Coal’s Grip Remains Firm on South Africa’s Grid

by Oluwatosin Racheal Alabi

KEY POINTS


  • Eskom has commissioned Kusile Unit 6, an 800 MW block, bringing the coal plant to its full 4.8 GW capacity.
  • Alongside Medupi, Kusile forms part of South Africa’s largest coal investments, together adding 9.6 GW to the grid.
  • The completion highlights the tension between addressing load-shedding and global pressure to transition away from coal.

South Africa’s troubled but indispensable coal fleet has reached a new milestone. Eskom Holdings SOC Ltd. said Thursday it had commissioned the sixth and final unit of the Kusile power station, an 800-megawatt block that pushes the Mpumalanga complex to its full 4,800-MW design.
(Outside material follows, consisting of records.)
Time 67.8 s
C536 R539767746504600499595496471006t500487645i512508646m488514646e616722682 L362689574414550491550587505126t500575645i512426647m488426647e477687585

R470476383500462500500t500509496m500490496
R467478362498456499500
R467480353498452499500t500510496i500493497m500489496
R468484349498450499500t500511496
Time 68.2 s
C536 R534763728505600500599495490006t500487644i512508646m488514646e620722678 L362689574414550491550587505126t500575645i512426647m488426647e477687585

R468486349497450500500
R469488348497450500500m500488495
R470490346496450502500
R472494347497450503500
The move marks the end of a drawn-out construction saga that began in 2007 alongside its sister station, Medupi, and stretched more than a decade past original deadlines. Together, Kusile and Medupi represent the largest coal investments in Africa, providing a combined 9.6 gigawatts of installed capacity — enough in theory to cover about 15% of South Africa’s grid demand.
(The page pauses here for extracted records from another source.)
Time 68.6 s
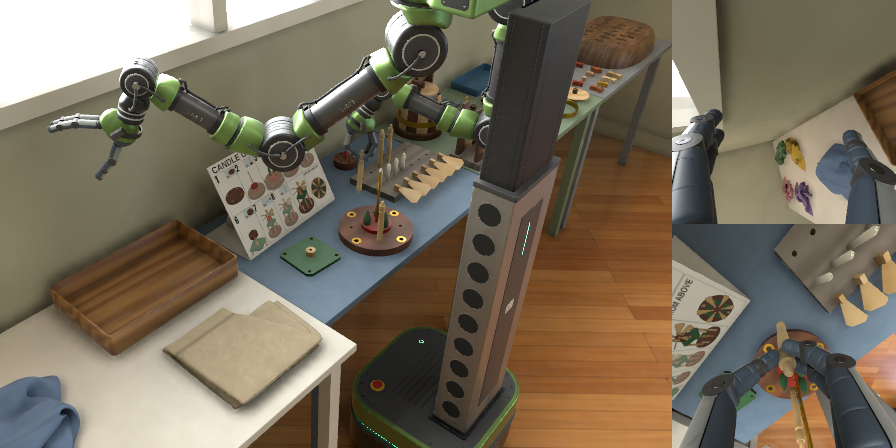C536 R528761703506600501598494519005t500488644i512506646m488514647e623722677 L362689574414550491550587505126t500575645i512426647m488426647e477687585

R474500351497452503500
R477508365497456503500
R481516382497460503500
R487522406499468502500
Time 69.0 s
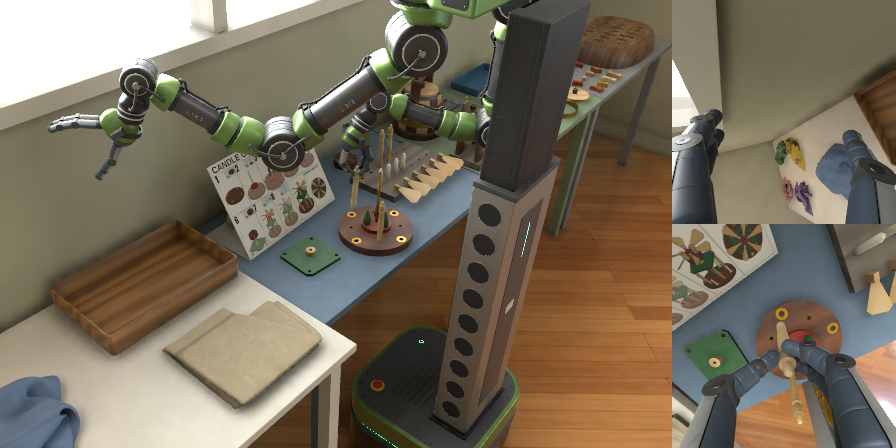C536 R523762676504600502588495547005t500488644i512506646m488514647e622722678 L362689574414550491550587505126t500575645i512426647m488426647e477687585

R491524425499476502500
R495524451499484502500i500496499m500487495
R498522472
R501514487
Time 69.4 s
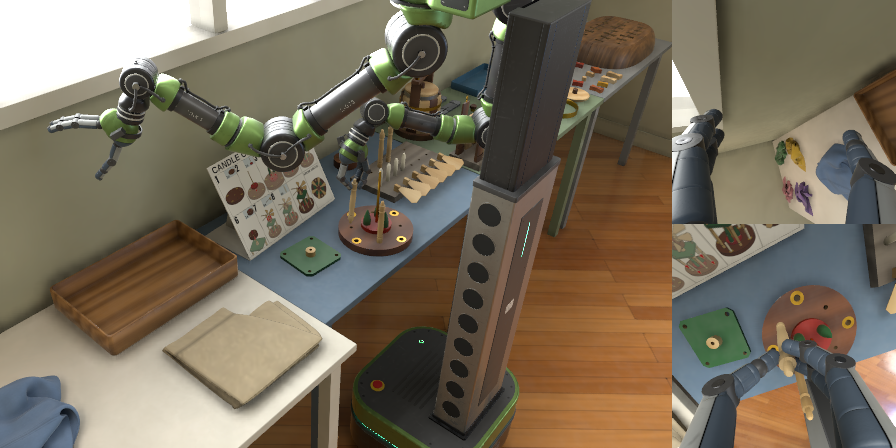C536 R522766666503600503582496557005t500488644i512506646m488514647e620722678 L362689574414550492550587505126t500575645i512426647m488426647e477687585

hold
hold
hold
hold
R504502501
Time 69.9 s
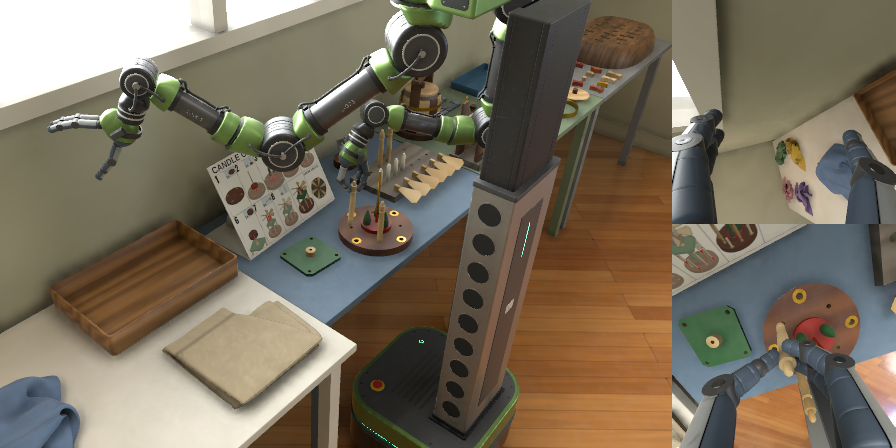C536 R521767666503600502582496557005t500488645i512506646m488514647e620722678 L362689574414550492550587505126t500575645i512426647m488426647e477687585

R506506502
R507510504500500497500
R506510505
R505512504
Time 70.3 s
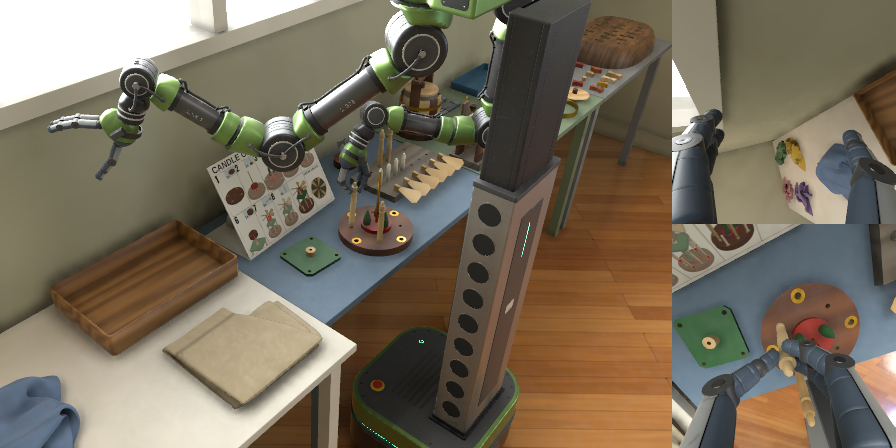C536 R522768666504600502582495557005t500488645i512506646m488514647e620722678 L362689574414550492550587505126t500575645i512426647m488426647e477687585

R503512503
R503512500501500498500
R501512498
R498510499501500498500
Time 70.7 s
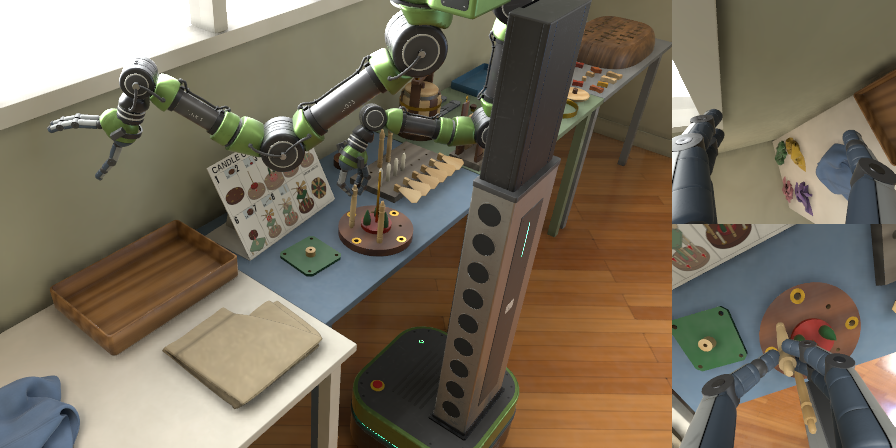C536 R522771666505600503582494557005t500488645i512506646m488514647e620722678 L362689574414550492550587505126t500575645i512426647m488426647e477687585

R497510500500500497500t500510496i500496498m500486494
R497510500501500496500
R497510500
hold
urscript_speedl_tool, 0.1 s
Yet the milestone arrives at a moment of contradiction: while Kusile’s completion shores up desperately needed supply in a system plagued by rolling blackouts, it also cements South Africa’s long-term reliance on coal, even as the government faces mounting international pressure to pivot toward cleaner energy sources.

Coal’s Grip Remains Firm on South Africa’s Grid

Despite ambitions to accelerate renewables, coal remains entrenched in the country’s power mix. Eskom, the state-owned utility, operates 15 coal plants nationwide, and coal accounted for nearly 69% of South Africa’s 63 GW of installed capacity in 2024. In terms of actual generation, the dominance is even sharper: coal supplies about 85% of electricity fed into the grid.

Both Medupi and Kusile were designed with a projected 50-year operating life, ensuring coal’s role well into the second half of this century unless policy shifts dramatically. Technical faults have dogged the fleet in recent years, eroding availability and forcing Eskom to ration supply through blackouts that have undermined economic growth.

With Kusile now complete, Eskom has effectively closed the chapter on its most ambitious megaproject era. But the broader question — whether the country can resolve its chronic power shortages without doubling down on coal — remains unanswered.